Jesus as One Among Many
Members of the Jesus Seminar and its critics have sought to emphasize Jesus’s “naturalism” by placing his pronouncements and deeds in historical context—by showing that rabbis and other Jewish figures were purported to have performed miracles as well. If other religious leaders of the time were perceived as having supernatural powers—powers no one now believes in or takes seriously—then it stands to reason Jesus’s powers should be treated similarly: as myth.
However, the parallels between Jesus and other “wonder workers” of the time don’t go very far. Boyd notes three ways in which Jesus is unique:
- No other religious leader was so closely associated with the supernatural.
- No other religious leader performed miracles of Jesus’s caliber (whereas rabbis were known to bring rain by praying for it, no rabbi was known to have cured permanent illnesses or raised the dead).
- No other religious leader performed miracles on his own authority (whereas rabbis would pray for God to perform a certain miracle, Jesus assumed that authority himself as God himself).
Arguably the most controversial of the Jesus Seminar’s pronouncements was that the Gospel of Thomas, a long marginalized text, should be included in the New Testament canon. The Gospel of Thomas features passages that the Jesus Seminar argues (1) predate the accounts of Jesus found in the canonical gospels and (2) depict a naturalistic Jesus.

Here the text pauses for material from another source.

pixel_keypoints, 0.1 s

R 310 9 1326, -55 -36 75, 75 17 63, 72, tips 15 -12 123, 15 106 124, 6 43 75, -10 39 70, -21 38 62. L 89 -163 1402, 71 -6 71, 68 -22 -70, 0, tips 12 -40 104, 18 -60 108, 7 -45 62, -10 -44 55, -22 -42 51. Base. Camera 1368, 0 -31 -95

Scholars associated with the Jesus Seminar have also raised questions about other “secret gospels” that have been discovered, including “Secret Mark” and the “Cross Gospel.” Some Jesus Seminar members have speculated that these secret gospels feature revelations about Jesus that expose him as exclusively mortal.
To most serious scholars of the New Testament, however, these so-called “secret gospels” are simply a distraction. In fact, most aren’t even discoveries: theologians have long known about the Gospel of Thomas—and have dismissed it because it so clearly contravenes the Jesus of the canonical four gospels (see Chapter 3).
“Secret Mark,” according to its proponents, is a longer and more reliable version of the gospel of Mark, one that was suppressed by the early Church. The problem with this assertion is that no copy of “Secret Mark” exists, and there’s only the thinnest evidence it ever did exist. Everything we know about “Secret Mark” is contained in a quote from it included in a letter by a second-century author. (And, curiously enough, there’s no existing copy of the letter, either—only a picture taken of it by the mid-twentieth-century scholar who found it.)
(Shortform note: Some contemporary commentators believe that the scholar who photographed the letter actually fabricated it.)
Boyd’s Personal Journey
For liberal interpreters of the New Testament, like the scholars comprising the Jesus Seminar, Jesus’s divinity becomes symbolic: The miracles and resurrection are there simply to inspire Christians to hew more closely to Jesus’s teachings.
For Boyd, whose belief is rooted in his years of scholarship and deep faith, this understanding of Jesus is utterly wrongheaded. Jesus’s power to inspire and instruct is indistinguishable from the truth of his supernatural abilities; Paul himself says that if the resurrection didn’t truly happen, then faith is useless. The fact that Paul—and the gospel authors—remain committed to their faith is a token of Jesus’s divinity in fact.
Boyd, too, is committed to Jesus because he is certain of the reality of Jesus’s divinity. He acknowledges that some of the claims about Jesus, the supernatural ones in particular, are perhaps hard for a modern person to believe. But the evidence for those supernatural events—the healing of the sick, the rising from the dead—is incontrovertible. The Jesus Seminar’s distinction between a “Jesus of History” and “Jesus of Faith” simply doesn’t hold up under scrutiny; the Seminar’s central pieces of evidence are thin and/or contradictory, whereas the New Testament, coupled with secular sources like Josephus, paints a remarkably consistent picture of a divine Jesus.
For Boyd, it’s a no-brainer for him to put his trust in the gospels.